Technical information
- Licensing authority: FCC
- Facility ID: 67798
- ERP: 8 kW
- HAAT: 174.1 m (571 ft)
- Transmitter coordinates: 38°25′11″N 82°24′6″W﻿ / ﻿38.41972°N 82.40167°W

Links
- Public license information: Public file; LMS;
- Website: www.daystar.com

= WTSF =

Television station in Ashland, Kentucky

WTSF (channel 61) is a religious television station licensed to Ashland, Kentucky, United States, serving the Huntington–Charleston, West Virginia market. The station is owned by the Daystar Television Network. WTSF's studios are located in the former Coles Junior High School building on Bath Avenue in Ashland, and its transmitter is located on a very short tower in Huntington's Rotary Park.

==History==
WTSF signed on as a commercial independent television station in September 1982. However, it was not successful and was soon donated to a local religious group, later broadcasting out of the former Coles Junior High School building, which has housed the station ever since. It continued as such until 2003 when the station was sold to the Daystar national charismatic Christian network and, with a few exceptions, ended local programming.
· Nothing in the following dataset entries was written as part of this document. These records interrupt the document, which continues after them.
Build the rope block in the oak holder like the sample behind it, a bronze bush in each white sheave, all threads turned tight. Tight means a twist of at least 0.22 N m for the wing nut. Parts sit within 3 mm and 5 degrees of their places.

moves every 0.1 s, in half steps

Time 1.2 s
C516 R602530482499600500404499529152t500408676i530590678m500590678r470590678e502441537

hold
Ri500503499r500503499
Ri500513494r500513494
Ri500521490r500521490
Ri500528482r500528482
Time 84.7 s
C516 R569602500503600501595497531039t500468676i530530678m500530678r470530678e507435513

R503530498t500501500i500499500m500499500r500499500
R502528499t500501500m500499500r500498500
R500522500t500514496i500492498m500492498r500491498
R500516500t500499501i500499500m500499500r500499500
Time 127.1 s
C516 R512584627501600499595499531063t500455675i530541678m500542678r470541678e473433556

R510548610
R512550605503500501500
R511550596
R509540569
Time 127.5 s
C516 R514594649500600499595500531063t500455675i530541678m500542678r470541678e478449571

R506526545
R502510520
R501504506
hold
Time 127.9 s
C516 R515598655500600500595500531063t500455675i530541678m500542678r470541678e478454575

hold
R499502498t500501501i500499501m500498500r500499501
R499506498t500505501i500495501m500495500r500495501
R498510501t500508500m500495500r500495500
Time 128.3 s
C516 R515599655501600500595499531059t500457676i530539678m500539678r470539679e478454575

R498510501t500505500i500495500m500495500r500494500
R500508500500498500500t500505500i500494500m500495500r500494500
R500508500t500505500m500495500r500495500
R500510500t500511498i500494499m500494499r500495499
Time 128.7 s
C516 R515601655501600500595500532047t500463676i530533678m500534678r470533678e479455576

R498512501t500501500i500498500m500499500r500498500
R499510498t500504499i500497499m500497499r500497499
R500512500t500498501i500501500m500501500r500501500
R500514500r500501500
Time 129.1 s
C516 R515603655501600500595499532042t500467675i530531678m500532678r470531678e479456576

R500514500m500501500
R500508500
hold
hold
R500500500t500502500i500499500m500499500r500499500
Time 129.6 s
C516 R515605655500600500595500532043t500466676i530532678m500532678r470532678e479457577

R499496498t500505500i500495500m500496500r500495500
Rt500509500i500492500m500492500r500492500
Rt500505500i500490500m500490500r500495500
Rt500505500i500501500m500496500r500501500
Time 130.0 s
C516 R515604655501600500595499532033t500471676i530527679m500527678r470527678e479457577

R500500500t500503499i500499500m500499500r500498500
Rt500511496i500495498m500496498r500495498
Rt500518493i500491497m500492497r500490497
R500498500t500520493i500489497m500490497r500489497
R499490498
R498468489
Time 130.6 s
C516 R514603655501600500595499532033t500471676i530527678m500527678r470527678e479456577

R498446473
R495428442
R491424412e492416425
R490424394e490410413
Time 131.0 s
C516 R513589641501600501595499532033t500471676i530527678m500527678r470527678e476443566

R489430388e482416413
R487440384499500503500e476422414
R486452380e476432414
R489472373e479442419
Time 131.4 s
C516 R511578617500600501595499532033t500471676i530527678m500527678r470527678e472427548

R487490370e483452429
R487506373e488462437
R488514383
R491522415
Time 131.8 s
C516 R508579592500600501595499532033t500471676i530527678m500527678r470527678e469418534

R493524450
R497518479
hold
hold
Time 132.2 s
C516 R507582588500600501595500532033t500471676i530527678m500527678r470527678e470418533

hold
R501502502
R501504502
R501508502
While it was locally produced, the bulk of the channel's programming consisted of fundraising to continue broadcasting.

==Technical information==
===Subchannels===
The station's signal is multiplexed:

Subchannels of WTSF
| Channel | Res. | Short name | Programming |
|---|---|---|---|
| 61.1 | 1080i | WTSF-HD | Daystar |
| 61.2 | 720p | WTSF-ES | Daystar Español |
| 61.3 | 480i | WTSF-SD | Daystar Reflections |

===Analog-to-digital conversion===
WTSF shut down its analog signal, over UHF channel 61, on June 12, 2009, the official date on which full-power television stations in the United States transitioned from analog to digital broadcasts under federal mandate. The station's digital signal remained on its pre-transition UHF channel 44, using virtual channel 61.